Ogromna determinacja koszykarzy GTK spowodowała, że gliwiczanie byli o krok od sprawienia ogromnej niespodzianki w Ostrowie Wlkp. W ostatniej akcji meczu Filip Put rzucał na zwycięstwo, ale będąc w trudnej sytuacji pod presją obrońcy chybił i miejscowy Arged BM Stal wygrał 78:77.

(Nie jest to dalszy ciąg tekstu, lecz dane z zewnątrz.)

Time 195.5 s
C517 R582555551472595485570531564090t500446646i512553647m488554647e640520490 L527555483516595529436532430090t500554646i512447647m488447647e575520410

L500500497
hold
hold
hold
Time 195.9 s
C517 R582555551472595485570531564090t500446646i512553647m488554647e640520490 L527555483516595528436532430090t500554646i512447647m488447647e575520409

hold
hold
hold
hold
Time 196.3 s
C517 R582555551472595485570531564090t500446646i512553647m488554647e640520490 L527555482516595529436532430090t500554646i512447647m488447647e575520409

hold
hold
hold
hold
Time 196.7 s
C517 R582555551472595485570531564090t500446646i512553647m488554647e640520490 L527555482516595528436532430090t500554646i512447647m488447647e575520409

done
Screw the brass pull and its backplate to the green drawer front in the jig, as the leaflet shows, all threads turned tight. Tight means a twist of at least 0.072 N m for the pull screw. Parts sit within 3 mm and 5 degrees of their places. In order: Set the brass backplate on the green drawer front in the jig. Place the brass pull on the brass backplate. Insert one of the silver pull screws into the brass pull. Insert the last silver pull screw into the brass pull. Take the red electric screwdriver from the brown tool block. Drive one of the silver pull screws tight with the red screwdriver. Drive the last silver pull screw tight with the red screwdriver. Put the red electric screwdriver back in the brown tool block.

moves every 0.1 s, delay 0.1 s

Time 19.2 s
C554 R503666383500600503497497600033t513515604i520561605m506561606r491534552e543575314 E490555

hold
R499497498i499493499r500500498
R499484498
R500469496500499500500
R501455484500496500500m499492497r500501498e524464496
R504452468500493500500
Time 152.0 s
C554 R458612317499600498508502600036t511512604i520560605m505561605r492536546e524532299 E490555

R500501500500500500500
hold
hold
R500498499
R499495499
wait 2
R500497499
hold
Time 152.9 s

GTK po trzech kolejnych porażkach stało przed piekielnie trudnym zadaniem. W jednym z dwóch ostatnich wyjazdowych spotkań w tym sezonie Energa Basket Ligi musiało się zmierzyć z kandydatem do tytułu mistrzowskiego, Arged BM Stalą Ostrów Wlkp. Zespół Igora Milicicia pomimo strat w pierwszej części sezonu szukał kolejnych zwycięstw, by powalczyć o jak najlepsze rozstawienie przed fazą play off. O tym jak trudny to będzie pojedynek dla zespołu Maroša Kováčika najlepiej świadczył fakt, iż gliwiczanie jeszcze nigdy w historii nie wygrali z tym przeciwnikiem. Mało tego, w pierwszej rundzie obecnych rozgrywek - jeszcze pod wodzą Roberta Witki - GTK odniosło dotkliwą porażkę na własnym parkiecie aż 70:122, co stanowi najwyższą przegraną w historii występów naszego zespołu na poziomie ekstraklasy. Nasz przeciwnik to zespół, który na swoim parkiecie radził sobie doskonale i z 12 dotychczas rozegranych spotkań aż 10 zakończył zwycięstwem, co stanowi jeden z najlepszych rezultatów w całej lidze. Z kolei gliwiczanie na wyjazdach prezentują się fatalnie - najgorzej w EBL - i do tej pory wygrali tylko raz w Radomiu z HydroTruckiem, a ponieśli już 12 porażek.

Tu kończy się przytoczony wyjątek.